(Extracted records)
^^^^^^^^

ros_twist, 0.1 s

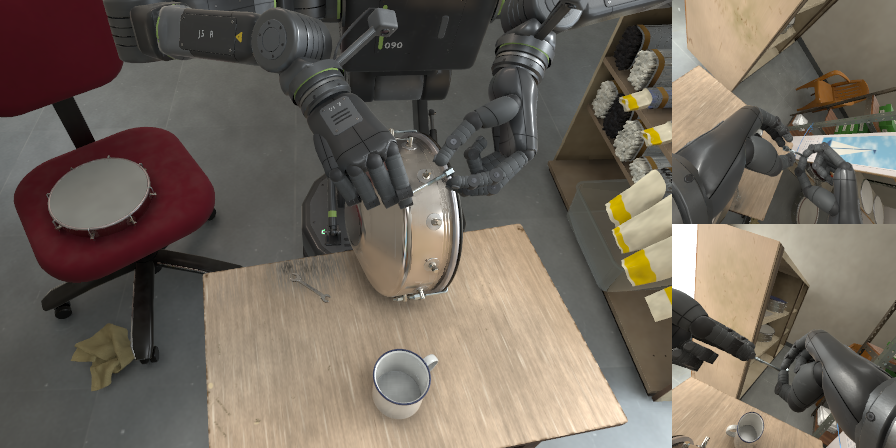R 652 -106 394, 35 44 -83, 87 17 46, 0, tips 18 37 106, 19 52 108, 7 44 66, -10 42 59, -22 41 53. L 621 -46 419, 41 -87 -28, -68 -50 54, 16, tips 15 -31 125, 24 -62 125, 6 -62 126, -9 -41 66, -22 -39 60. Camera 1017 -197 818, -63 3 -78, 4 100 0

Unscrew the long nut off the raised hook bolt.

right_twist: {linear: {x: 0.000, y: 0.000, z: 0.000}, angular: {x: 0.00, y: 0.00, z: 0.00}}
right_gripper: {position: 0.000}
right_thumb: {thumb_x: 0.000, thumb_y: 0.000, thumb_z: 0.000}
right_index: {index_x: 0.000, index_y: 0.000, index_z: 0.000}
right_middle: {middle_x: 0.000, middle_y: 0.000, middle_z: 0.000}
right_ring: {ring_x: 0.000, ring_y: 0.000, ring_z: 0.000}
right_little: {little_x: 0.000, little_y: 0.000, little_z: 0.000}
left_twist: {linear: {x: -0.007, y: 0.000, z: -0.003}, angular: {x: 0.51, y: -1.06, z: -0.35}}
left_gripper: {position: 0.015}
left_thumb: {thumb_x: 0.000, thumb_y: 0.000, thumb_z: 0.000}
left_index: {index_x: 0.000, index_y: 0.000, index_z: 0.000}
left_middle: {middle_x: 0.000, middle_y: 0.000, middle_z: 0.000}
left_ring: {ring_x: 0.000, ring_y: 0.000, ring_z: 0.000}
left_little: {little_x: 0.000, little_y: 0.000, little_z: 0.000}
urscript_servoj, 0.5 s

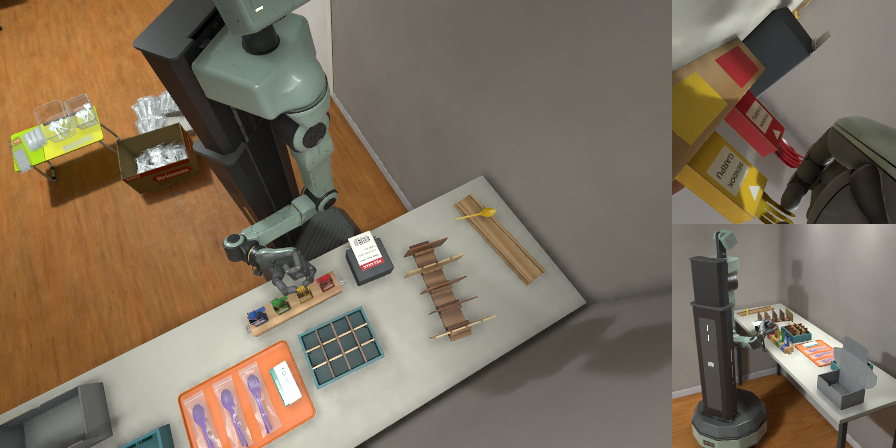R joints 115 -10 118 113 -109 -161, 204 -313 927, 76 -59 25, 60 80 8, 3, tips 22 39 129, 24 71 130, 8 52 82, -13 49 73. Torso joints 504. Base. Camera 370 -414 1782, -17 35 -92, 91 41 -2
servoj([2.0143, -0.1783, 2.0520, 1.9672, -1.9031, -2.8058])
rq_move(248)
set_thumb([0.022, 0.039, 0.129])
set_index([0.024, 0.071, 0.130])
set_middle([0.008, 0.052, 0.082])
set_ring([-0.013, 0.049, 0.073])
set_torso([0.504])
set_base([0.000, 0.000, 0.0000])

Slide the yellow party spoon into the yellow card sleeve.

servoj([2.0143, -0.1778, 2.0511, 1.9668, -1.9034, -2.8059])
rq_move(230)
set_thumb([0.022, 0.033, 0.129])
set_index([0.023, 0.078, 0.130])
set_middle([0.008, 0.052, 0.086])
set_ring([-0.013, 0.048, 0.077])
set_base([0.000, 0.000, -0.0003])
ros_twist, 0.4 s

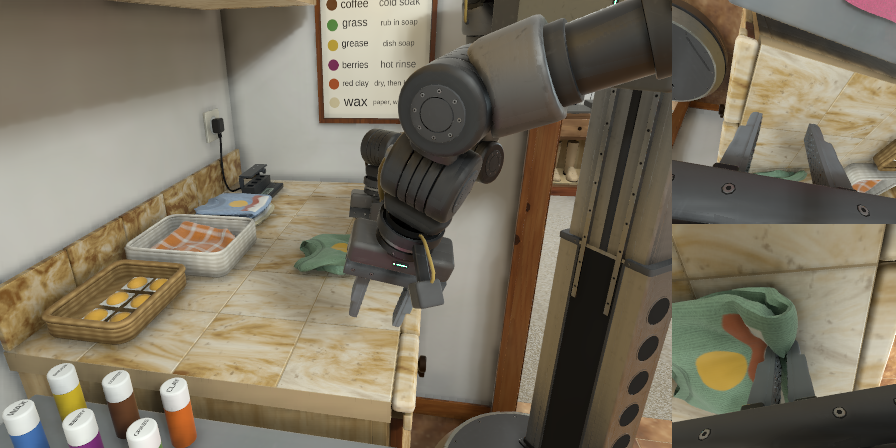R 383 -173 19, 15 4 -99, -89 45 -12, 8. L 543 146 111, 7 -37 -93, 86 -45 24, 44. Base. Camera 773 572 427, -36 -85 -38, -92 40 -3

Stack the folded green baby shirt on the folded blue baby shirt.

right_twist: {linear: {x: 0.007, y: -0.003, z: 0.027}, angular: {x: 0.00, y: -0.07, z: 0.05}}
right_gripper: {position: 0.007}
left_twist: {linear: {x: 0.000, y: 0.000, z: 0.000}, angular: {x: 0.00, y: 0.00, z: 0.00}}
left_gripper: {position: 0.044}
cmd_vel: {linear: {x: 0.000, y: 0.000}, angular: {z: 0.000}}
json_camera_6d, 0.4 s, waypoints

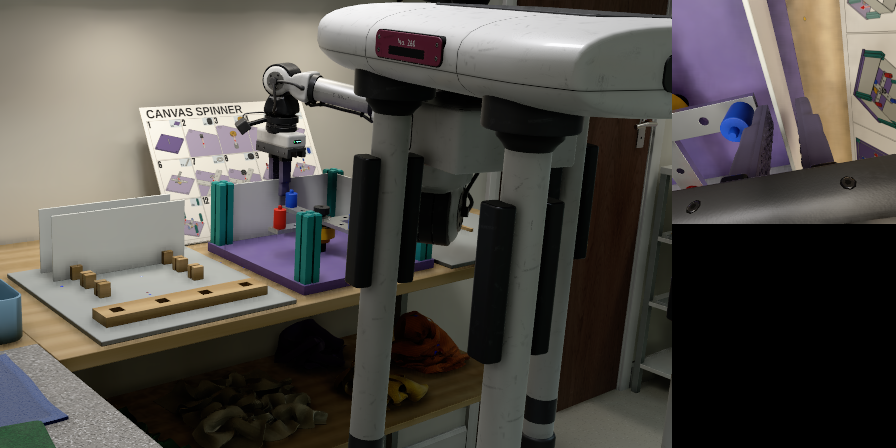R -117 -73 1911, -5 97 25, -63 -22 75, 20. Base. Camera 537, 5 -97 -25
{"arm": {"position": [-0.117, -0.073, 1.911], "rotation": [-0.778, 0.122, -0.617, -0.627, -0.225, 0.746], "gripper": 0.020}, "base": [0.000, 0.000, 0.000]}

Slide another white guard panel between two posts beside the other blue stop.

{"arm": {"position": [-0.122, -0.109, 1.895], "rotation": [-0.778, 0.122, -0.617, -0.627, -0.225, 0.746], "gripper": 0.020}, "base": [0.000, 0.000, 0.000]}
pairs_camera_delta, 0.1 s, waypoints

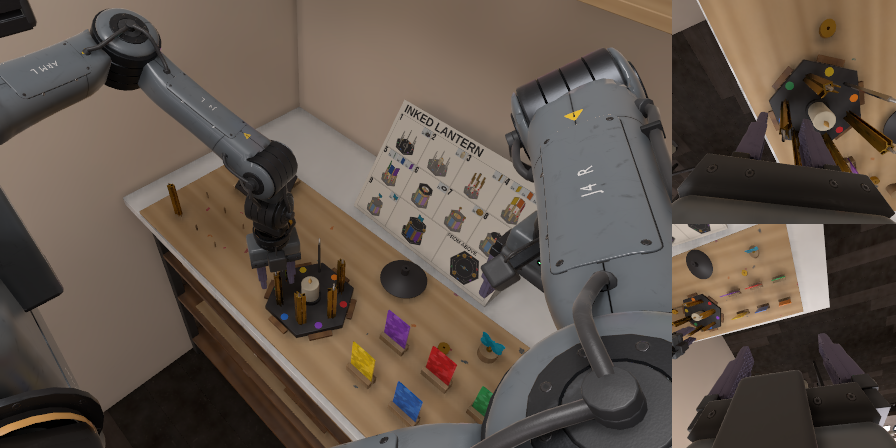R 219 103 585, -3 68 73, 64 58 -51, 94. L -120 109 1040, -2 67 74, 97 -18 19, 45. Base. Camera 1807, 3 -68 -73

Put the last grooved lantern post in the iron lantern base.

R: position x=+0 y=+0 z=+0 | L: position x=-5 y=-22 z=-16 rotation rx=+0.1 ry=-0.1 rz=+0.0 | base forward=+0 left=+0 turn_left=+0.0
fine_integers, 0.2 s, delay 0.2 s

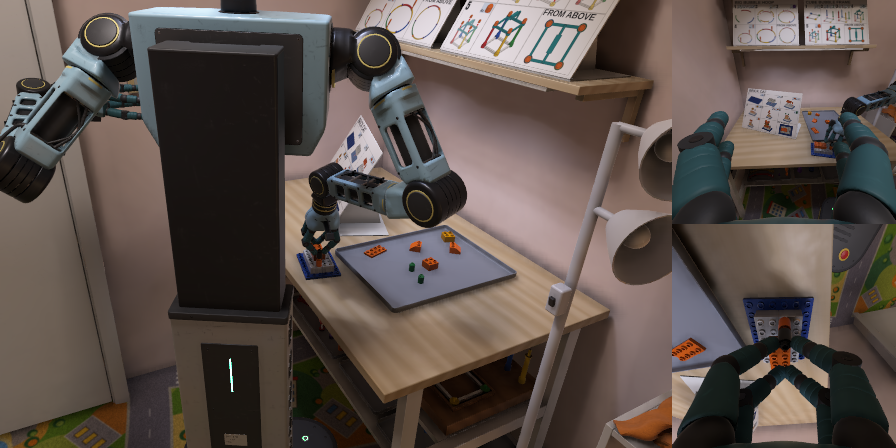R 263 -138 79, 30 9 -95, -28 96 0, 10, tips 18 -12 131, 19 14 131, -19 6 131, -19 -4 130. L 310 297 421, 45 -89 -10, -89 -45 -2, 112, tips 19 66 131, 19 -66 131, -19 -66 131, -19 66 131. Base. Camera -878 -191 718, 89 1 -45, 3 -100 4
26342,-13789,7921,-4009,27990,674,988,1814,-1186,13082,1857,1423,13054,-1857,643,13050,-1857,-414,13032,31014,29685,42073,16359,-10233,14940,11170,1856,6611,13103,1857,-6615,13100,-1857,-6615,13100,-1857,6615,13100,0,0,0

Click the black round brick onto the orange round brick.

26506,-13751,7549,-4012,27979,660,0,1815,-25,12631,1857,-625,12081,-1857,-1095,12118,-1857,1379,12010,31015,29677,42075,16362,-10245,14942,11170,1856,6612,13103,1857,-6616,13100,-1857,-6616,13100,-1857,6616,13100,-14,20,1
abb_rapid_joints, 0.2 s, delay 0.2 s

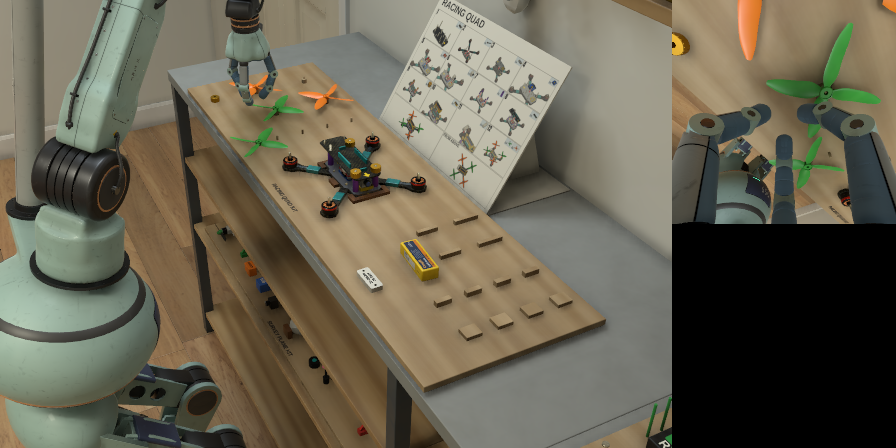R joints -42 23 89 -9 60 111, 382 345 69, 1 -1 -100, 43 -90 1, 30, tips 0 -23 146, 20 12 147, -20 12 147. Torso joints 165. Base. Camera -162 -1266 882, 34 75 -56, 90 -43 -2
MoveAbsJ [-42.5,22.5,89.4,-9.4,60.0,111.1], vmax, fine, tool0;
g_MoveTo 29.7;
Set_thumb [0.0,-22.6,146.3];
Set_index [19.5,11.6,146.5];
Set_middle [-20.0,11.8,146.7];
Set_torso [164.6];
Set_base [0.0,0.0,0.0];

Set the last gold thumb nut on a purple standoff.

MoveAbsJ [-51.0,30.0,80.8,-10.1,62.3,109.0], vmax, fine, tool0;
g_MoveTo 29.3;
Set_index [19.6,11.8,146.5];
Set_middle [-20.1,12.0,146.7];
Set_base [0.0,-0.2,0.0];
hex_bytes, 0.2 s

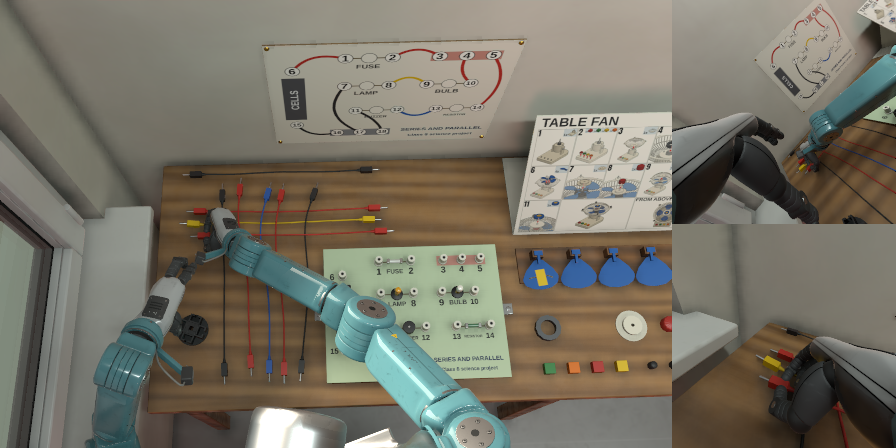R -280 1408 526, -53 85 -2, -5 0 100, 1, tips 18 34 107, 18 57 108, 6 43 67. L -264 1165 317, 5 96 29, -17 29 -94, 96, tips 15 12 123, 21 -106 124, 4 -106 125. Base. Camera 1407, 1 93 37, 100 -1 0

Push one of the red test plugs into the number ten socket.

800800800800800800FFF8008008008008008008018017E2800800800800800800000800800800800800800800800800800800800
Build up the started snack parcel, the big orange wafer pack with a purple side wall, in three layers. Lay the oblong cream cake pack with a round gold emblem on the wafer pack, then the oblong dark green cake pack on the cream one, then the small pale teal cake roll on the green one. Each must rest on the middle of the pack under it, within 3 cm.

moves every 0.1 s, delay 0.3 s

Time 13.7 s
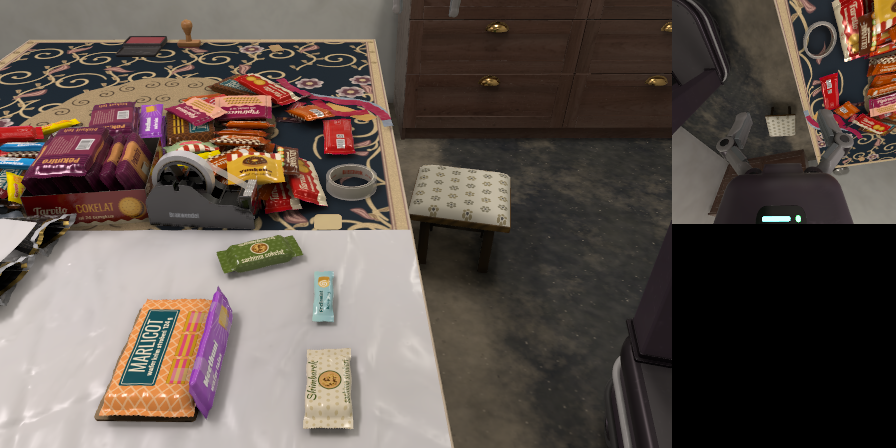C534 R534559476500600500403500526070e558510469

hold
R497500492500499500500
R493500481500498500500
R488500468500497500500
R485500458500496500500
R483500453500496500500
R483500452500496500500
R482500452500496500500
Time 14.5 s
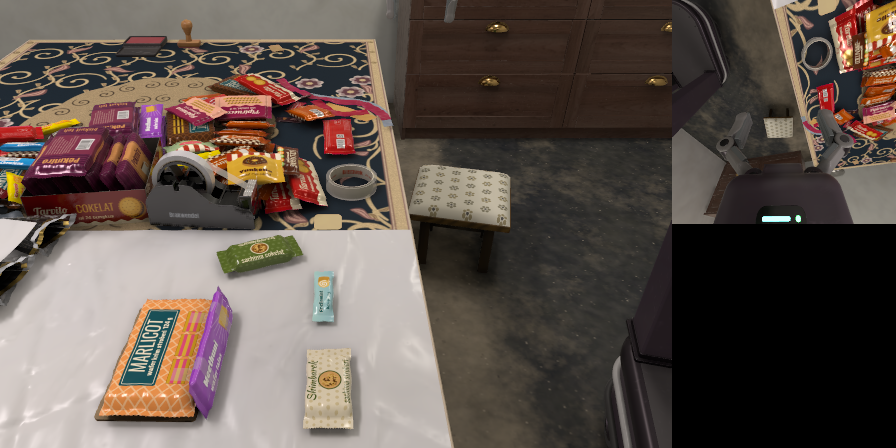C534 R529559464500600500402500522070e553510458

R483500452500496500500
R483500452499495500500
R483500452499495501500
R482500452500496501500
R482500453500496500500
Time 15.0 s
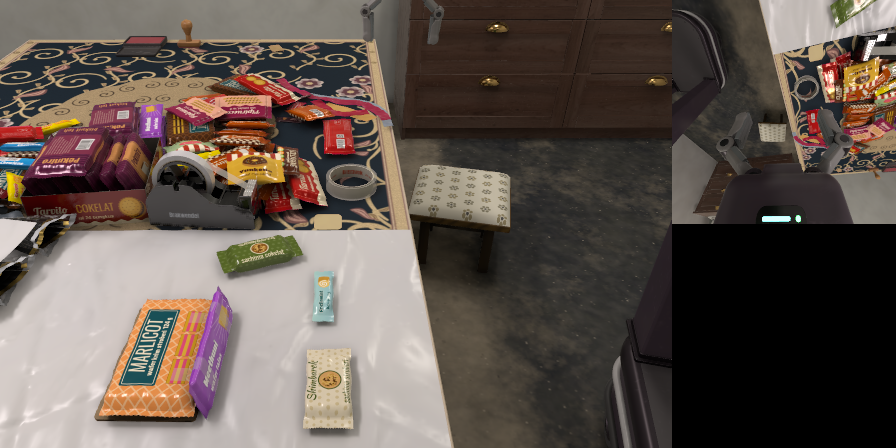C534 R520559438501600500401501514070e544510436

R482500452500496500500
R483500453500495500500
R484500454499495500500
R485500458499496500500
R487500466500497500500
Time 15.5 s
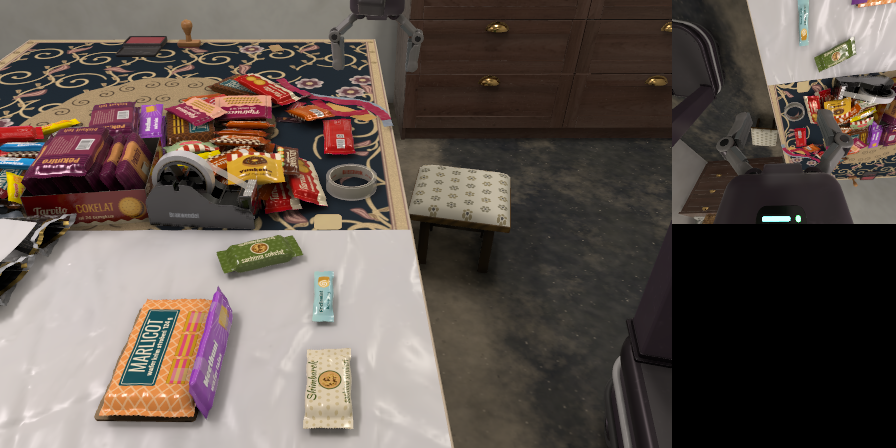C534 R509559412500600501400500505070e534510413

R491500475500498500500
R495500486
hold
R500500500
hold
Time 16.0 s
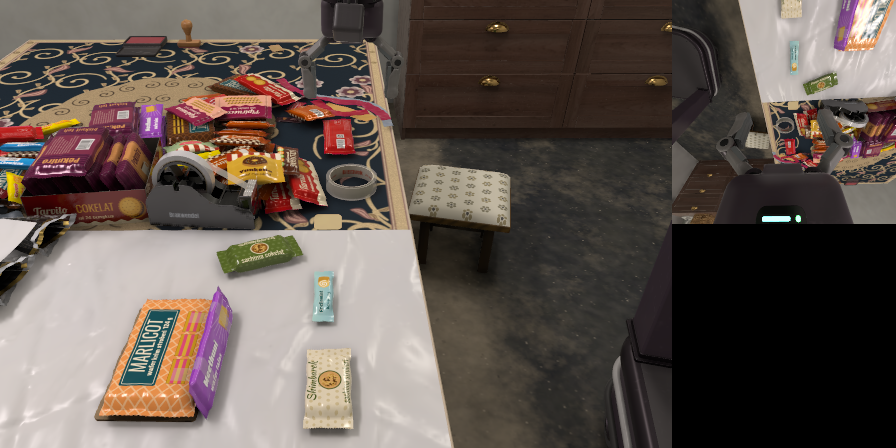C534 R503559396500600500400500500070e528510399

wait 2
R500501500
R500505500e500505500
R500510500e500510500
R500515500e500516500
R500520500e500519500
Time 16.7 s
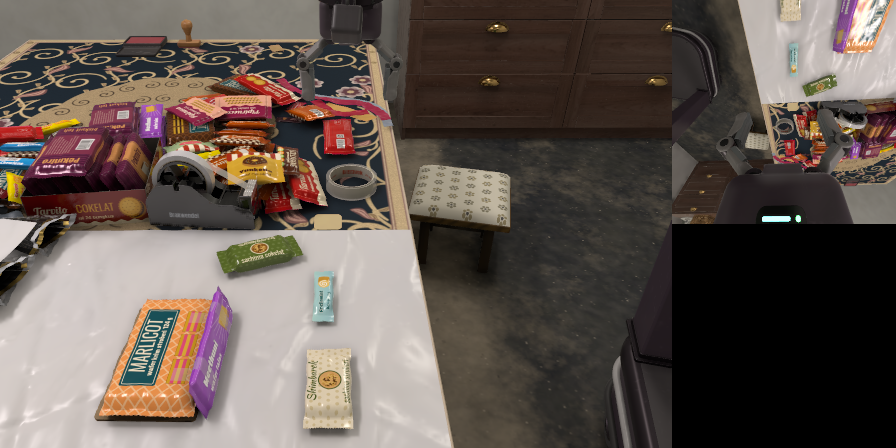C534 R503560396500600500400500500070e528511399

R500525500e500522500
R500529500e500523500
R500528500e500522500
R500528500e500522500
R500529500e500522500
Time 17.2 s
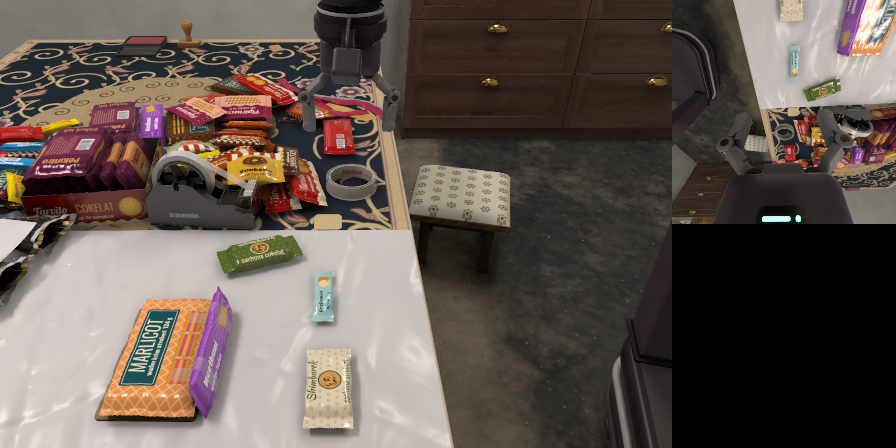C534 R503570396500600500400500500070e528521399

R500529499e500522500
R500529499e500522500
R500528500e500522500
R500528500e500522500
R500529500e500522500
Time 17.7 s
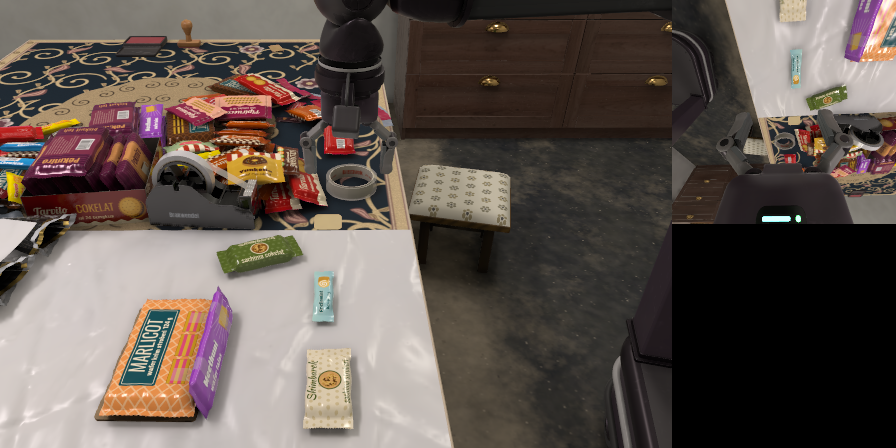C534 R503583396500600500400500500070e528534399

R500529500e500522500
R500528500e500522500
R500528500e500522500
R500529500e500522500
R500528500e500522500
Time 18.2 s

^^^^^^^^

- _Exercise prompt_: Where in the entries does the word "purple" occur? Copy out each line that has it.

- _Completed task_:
Set the last gold thumb nut on a purple standoff.
Build up the started snack parcel, the big orange wafer pack with a purple side wall, in three layers. Lay the oblong cream cake pack with a round gold emblem on the wafer pack, then the oblong dark green cake pack on the cream one, then the small pale teal cake roll on the green one. Each must rest on the middle of the pack under it, within 3 cm.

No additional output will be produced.